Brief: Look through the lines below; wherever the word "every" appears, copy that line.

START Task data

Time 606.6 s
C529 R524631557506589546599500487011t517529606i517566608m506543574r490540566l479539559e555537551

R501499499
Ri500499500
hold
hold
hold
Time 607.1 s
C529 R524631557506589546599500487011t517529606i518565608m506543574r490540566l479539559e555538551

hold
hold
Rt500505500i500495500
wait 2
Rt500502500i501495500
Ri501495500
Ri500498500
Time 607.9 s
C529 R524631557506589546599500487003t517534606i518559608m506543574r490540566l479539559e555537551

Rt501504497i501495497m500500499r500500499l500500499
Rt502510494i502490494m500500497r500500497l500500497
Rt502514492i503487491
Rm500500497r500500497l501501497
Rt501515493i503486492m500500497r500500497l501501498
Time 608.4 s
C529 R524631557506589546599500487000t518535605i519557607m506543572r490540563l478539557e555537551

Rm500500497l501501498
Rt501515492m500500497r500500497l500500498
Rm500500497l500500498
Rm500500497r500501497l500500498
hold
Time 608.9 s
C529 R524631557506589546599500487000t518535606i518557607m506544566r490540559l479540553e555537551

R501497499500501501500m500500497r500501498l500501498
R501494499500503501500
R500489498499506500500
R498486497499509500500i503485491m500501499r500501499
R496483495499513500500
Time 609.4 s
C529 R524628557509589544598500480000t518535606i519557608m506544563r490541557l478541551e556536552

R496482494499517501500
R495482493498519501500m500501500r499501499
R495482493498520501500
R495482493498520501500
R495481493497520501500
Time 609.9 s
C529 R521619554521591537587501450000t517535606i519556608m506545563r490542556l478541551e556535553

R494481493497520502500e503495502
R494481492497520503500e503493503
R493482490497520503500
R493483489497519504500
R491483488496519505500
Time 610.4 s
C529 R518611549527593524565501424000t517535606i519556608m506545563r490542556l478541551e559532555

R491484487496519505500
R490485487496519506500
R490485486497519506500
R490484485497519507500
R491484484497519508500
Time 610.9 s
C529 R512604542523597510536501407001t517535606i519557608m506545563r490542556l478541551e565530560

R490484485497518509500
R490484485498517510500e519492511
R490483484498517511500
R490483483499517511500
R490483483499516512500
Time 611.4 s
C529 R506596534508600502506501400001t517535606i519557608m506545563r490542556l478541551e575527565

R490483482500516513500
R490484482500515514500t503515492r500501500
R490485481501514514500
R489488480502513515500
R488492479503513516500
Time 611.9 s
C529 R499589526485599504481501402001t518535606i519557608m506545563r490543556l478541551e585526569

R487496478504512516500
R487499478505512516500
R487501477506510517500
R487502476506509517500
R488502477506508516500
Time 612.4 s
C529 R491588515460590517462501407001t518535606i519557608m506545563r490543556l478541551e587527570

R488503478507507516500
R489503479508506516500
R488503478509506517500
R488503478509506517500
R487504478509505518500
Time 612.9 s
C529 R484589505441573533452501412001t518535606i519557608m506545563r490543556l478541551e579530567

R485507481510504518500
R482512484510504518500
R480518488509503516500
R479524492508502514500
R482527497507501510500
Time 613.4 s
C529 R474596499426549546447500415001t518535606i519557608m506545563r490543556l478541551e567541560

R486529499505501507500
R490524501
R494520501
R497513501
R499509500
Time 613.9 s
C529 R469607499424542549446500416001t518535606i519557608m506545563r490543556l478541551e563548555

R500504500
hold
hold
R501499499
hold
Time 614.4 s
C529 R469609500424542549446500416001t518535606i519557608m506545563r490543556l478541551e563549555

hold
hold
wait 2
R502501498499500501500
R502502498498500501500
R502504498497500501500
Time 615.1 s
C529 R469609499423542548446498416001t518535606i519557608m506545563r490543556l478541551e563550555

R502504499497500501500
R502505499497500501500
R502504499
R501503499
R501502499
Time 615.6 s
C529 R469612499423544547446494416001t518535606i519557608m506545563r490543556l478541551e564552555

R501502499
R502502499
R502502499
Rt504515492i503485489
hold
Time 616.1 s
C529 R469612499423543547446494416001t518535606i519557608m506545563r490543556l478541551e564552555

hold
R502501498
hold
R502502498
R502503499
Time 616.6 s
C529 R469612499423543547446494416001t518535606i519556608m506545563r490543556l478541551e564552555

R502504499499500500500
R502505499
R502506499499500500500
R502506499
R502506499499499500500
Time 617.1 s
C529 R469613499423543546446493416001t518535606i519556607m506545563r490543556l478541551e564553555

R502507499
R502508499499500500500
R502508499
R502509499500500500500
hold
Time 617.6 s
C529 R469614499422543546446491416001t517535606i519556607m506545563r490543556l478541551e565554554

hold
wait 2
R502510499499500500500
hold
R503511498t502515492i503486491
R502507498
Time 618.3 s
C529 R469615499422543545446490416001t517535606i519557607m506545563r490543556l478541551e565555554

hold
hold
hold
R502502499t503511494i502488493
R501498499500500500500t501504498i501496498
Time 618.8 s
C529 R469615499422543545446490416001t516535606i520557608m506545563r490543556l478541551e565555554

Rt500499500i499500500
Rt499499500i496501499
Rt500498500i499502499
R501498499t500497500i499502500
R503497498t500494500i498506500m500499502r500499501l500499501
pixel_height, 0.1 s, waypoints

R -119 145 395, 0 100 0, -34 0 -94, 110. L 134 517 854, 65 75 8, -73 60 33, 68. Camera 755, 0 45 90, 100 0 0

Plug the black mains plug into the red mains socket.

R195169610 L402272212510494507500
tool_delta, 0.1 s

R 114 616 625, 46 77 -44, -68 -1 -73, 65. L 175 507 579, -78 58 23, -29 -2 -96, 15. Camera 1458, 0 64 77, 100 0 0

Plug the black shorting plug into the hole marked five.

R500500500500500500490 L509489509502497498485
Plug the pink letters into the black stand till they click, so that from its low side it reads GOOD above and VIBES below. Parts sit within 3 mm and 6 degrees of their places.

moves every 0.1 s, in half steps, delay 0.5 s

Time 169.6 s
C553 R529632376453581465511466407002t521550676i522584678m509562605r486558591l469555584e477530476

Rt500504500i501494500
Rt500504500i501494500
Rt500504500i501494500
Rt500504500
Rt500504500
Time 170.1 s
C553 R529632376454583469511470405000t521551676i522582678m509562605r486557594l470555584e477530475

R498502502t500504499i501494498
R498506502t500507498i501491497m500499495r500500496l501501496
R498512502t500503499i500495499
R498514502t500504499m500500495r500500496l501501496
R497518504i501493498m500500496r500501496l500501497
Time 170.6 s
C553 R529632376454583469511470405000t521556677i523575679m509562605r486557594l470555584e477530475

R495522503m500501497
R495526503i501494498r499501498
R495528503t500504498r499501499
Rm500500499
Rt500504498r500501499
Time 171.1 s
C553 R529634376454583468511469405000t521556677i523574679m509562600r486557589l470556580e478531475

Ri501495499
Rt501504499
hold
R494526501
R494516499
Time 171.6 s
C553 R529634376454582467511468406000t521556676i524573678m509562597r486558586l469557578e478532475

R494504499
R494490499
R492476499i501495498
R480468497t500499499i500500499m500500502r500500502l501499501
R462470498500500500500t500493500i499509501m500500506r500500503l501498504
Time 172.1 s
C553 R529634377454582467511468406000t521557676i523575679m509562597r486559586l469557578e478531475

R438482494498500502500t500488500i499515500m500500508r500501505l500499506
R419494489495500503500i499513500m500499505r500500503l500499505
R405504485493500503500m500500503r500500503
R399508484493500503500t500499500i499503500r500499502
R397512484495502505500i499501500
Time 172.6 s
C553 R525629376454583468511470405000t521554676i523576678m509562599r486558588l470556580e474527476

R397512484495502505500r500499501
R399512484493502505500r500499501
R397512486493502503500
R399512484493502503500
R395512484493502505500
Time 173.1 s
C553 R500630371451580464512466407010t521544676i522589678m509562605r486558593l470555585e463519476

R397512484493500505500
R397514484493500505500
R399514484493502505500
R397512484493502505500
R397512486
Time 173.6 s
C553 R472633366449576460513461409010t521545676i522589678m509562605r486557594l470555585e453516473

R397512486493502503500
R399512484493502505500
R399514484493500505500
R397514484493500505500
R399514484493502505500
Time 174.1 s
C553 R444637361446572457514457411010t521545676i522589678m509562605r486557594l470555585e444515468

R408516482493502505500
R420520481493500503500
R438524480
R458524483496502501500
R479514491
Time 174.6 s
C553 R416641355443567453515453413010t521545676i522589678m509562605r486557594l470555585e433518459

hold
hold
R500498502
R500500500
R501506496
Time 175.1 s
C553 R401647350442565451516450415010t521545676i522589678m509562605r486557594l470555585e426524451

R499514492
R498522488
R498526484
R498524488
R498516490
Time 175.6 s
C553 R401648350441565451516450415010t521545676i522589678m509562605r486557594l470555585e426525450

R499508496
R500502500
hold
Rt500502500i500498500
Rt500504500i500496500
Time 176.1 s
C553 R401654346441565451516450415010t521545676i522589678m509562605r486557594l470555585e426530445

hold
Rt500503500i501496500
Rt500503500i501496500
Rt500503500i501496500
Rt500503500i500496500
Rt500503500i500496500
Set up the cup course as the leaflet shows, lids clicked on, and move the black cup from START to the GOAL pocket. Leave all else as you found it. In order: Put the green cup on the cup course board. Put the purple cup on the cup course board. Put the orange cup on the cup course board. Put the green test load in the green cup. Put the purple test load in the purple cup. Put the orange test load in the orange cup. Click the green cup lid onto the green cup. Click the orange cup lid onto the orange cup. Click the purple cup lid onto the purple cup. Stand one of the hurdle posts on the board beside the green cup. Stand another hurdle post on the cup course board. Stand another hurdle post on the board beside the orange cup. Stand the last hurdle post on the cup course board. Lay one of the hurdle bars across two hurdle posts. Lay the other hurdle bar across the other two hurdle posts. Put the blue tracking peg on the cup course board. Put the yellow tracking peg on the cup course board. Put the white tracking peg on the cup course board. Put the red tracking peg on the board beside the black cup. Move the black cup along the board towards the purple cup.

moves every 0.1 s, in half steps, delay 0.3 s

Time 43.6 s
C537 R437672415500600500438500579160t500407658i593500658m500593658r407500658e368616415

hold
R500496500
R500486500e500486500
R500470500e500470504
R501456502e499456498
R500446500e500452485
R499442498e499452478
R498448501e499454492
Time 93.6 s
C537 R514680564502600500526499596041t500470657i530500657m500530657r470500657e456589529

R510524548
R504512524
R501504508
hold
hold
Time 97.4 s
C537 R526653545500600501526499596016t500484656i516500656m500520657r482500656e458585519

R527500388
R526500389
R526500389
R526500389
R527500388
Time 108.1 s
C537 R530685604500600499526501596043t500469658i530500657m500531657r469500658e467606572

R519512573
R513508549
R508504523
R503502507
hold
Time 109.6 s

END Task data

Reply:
moves every 0.1 s, in half steps, delay 0.5 s
moves every 0.1 s, in half steps, delay 0.3 s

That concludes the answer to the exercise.